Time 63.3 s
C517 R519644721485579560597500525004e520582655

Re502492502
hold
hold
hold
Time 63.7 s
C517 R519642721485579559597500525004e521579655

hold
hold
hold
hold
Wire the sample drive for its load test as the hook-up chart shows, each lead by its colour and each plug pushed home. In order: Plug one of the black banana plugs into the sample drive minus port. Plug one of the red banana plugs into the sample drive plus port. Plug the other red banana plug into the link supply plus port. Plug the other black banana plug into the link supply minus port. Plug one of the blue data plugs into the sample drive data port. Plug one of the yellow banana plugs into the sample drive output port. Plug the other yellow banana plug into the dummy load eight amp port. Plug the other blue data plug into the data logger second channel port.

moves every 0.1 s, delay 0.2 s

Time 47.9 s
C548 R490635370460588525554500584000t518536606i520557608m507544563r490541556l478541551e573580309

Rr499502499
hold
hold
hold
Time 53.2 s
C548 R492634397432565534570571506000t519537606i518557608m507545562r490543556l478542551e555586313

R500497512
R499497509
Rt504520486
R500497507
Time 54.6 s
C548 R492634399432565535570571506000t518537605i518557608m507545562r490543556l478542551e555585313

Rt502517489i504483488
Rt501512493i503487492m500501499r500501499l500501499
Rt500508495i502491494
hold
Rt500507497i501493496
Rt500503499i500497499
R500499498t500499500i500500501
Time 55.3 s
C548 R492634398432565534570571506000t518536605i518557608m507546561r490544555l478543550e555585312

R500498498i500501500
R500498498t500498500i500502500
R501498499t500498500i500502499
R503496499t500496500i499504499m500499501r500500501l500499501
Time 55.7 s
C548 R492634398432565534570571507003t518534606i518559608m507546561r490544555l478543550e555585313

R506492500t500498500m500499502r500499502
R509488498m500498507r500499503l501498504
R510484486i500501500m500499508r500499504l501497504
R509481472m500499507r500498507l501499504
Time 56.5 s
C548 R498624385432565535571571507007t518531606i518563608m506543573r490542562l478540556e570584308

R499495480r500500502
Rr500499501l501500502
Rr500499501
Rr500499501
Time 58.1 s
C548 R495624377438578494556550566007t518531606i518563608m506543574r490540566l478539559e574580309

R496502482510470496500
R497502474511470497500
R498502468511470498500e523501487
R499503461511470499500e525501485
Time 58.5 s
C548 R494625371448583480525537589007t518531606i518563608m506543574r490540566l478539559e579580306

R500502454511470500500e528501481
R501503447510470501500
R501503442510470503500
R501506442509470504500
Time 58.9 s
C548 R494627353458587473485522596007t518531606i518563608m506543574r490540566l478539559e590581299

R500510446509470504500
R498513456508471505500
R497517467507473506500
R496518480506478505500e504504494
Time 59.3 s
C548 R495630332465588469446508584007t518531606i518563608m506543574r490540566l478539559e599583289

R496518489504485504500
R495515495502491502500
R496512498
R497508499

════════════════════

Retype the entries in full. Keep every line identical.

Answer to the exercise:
Time 63.3 s
C517 R519644721485579560597500525004e520582655

Re502492502
hold
hold
hold
Time 63.7 s
C517 R519642721485579559597500525004e521579655

hold
hold
hold
hold
Wire the sample drive for its load test as the hook-up chart shows, each lead by its colour and each plug pushed home. In order: Plug one of the black banana plugs into the sample drive minus port. Plug one of the red banana plugs into the sample drive plus port. Plug the other red banana plug into the link supply plus port. Plug the other black banana plug into the link supply minus port. Plug one of the blue data plugs into the sample drive data port. Plug one of the yellow banana plugs into the sample drive output port. Plug the other yellow banana plug into the dummy load eight amp port. Plug the other blue data plug into the data logger second channel port.

moves every 0.1 s, delay 0.2 s

Time 47.9 s
C548 R490635370460588525554500584000t518536606i520557608m507544563r490541556l478541551e573580309

Rr499502499
hold
hold
hold
Time 53.2 s
C548 R492634397432565534570571506000t519537606i518557608m507545562r490543556l478542551e555586313

R500497512
R499497509
Rt504520486
R500497507
Time 54.6 s
C548 R492634399432565535570571506000t518537605i518557608m507545562r490543556l478542551e555585313

Rt502517489i504483488
Rt501512493i503487492m500501499r500501499l500501499
Rt500508495i502491494
hold
Rt500507497i501493496
Rt500503499i500497499
R500499498t500499500i500500501
Time 55.3 s
C548 R492634398432565534570571506000t518536605i518557608m507546561r490544555l478543550e555585312

R500498498i500501500
R500498498t500498500i500502500
R501498499t500498500i500502499
R503496499t500496500i499504499m500499501r500500501l500499501
Time 55.7 s
C548 R492634398432565534570571507003t518534606i518559608m507546561r490544555l478543550e555585313

R506492500t500498500m500499502r500499502
R509488498m500498507r500499503l501498504
R510484486i500501500m500499508r500499504l501497504
R509481472m500499507r500498507l501499504
Time 56.5 s
C548 R498624385432565535571571507007t518531606i518563608m506543573r490542562l478540556e570584308

R499495480r500500502
Rr500499501l501500502
Rr500499501
Rr500499501
Time 58.1 s
C548 R495624377438578494556550566007t518531606i518563608m506543574r490540566l478539559e574580309

R496502482510470496500
R497502474511470497500
R498502468511470498500e523501487
R499503461511470499500e525501485
Time 58.5 s
C548 R494625371448583480525537589007t518531606i518563608m506543574r490540566l478539559e579580306

R500502454511470500500e528501481
R501503447510470501500
R501503442510470503500
R501506442509470504500
Time 58.9 s
C548 R494627353458587473485522596007t518531606i518563608m506543574r490540566l478539559e590581299

R500510446509470504500
R498513456508471505500
R497517467507473506500
R496518480506478505500e504504494
Time 59.3 s
C548 R495630332465588469446508584007t518531606i518563608m506543574r490540566l478539559e599583289

R496518489504485504500
R495515495502491502500
R496512498
R497508499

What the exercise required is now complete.